Source: ML Observability — Hype or Here to Stay, my adaptation.

You could reason about the Build vs. Buy dilemma by dividing the companies into four categories:

  • The Leaders: Established, often Big Tech, companies heavily reliant on machine learning with numerous models in production. Likely, they started with MLOps practices way before the rest of the groups and thus had to develop their own tooling.
  • The Innovators: Companies where ML is still essential, but they have fewer use cases and models in production, resulting in lower demand for observability tooling and a more cautious approach to spending. Legacy data and infrastructure tooling pose challenges to advancing ML maturity. Thus, outsourcing observability to third-party solutions could actually help to free up resources and focus on the nature of the models rather than infrastructure to advance in the race.
  • The Experimenters: Companies exploring various ML use cases, creating a need for Observability tooling at scale. Willingness to spend is moderate as ML is not deemed mission-critical, but the emergence of AI-native startups may push them toward becoming leaders in the future. Here, build vs. buy is a big topic of discussion.
  • The Laggards: Companies that are slow to adopt ML and generally do not use ML technology, making them resistant to implementing ML tooling. When the question arises, these companies could be better if buying ML observability software to ease ML adoption.

In short, we believe going for “Buy” is a better option for companies in “The Laggards” and “The Innovators” quadrants. As “The Experimenters,” we found a sweet spot by repurposing engineering tools to meet our data science needs. In the next section, we’ll delve into the steps we took to get started.

How to start building with ML observability in mind

Now to the fun part: building your DIY platform. Fast-forward to the result: here’s our initial ML observability setup in the diagram below. In the next section, we will break it down into multiple parts and explain how we arrived at it.

Jedlix ML observability set-up: simplified view

Considering your deployment: batch or online?

Before diving into ML observability, it’s important to consider your deployment strategy. Determine whether your model is deployed in a batch or online setting. At Jedlix, for example, we mostly deploy our models online. If external systems or users are not yet utilizing your model, or, simply, it’s not called often enough to draw statistics based on the outputs, take the initiative to call it yourself. For that, multiple pipeline orchestration solutions can be used: take a look at Airflow, Dagster, and Prefect, which are widely used in data teams for various workflows. Configuring alerts is also very straightforward so that you will receive a Slack message if the call to your model API fails. In this case, we decided to go with Dagster, as it offers this valuable decentralization that allows us to experiment without the fear that our new jobs will break the old ones.
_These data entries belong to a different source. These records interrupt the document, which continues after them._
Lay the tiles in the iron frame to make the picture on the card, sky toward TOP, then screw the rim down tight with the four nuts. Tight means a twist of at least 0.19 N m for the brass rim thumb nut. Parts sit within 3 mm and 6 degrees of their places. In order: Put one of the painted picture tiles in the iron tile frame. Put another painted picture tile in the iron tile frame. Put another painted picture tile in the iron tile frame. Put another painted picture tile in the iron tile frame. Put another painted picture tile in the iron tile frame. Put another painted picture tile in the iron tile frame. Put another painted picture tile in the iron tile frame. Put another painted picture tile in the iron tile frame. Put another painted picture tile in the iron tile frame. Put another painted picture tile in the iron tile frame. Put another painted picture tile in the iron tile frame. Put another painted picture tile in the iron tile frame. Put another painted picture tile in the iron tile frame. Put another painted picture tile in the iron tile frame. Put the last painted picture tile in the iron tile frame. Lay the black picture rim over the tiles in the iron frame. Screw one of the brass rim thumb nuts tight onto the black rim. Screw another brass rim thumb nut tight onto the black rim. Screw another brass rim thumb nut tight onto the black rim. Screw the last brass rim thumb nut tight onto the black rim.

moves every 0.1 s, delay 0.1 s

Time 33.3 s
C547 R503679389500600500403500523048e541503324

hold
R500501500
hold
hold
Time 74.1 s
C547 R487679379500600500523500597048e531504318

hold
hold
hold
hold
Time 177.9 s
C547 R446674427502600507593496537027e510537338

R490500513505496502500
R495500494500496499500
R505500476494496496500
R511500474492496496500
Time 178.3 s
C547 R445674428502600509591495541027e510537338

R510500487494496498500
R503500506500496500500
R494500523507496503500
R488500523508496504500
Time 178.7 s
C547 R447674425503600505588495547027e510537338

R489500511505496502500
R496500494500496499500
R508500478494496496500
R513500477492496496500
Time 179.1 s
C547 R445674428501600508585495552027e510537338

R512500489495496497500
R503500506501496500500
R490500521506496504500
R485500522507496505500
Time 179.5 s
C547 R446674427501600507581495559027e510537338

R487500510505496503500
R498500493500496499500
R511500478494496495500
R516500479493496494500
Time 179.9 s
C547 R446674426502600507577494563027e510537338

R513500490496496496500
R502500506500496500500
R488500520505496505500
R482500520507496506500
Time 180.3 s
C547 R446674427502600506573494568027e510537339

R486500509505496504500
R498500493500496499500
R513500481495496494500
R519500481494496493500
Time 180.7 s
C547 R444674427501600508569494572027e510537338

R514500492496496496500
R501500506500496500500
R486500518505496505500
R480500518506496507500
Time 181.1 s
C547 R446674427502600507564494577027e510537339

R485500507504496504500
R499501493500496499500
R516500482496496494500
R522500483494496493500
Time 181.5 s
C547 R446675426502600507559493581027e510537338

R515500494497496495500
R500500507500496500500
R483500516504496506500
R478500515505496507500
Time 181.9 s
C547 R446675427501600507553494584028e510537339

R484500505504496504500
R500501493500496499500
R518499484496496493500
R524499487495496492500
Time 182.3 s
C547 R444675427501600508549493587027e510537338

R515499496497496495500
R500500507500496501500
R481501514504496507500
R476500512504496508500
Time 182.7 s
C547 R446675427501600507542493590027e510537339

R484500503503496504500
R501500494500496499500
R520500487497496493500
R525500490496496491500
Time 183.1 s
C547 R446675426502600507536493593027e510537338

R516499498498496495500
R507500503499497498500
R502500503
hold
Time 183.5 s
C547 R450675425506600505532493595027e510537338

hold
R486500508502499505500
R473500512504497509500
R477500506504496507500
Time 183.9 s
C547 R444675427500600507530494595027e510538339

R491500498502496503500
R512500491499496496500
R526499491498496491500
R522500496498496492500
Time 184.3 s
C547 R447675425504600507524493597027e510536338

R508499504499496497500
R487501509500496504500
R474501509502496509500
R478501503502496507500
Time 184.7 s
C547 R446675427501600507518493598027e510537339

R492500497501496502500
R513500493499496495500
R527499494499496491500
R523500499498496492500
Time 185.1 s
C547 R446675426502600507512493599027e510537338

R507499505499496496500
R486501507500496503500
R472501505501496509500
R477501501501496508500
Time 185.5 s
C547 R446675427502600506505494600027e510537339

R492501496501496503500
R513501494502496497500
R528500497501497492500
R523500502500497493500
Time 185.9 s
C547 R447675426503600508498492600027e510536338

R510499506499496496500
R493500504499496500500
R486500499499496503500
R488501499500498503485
Treating your model as software: system metrics with Prometheus

As we delve deeper into the iceberg, we encounter the realm of system metrics. After all, what’s the point of a model if its API is on the fritz? Tools like Prometheus or Datadog can boost your model’s observability by keeping tabs on its API behavior. Set up alerts for timely notifications when the model goes offline or takes ages to respond. The great thing about these tools is that they are already the industry standard, so even if your analytics team isn’t using them yet, chances are that the development team knows their way around it very well.

Also, you’re not limited to existing metrics alone; you can create your own! For example, you can track a data quality metric like “Missing feature X” whenever your model receives an NULL input. Just remember defining metrics in your code requires a bit of effort. If you have too many features to care for and prefer a smoother ride, consider using a third-party MLOps platform to handle these tasks. When working with metrics, keep an eye on retention periods and how alerts are calculated. Will the count reset after an incident, or will it keep growing? Consult the documentation of your chosen metrics software for more details. And speaking of visualization, we'll circle back to that topic in the next leg of our journey.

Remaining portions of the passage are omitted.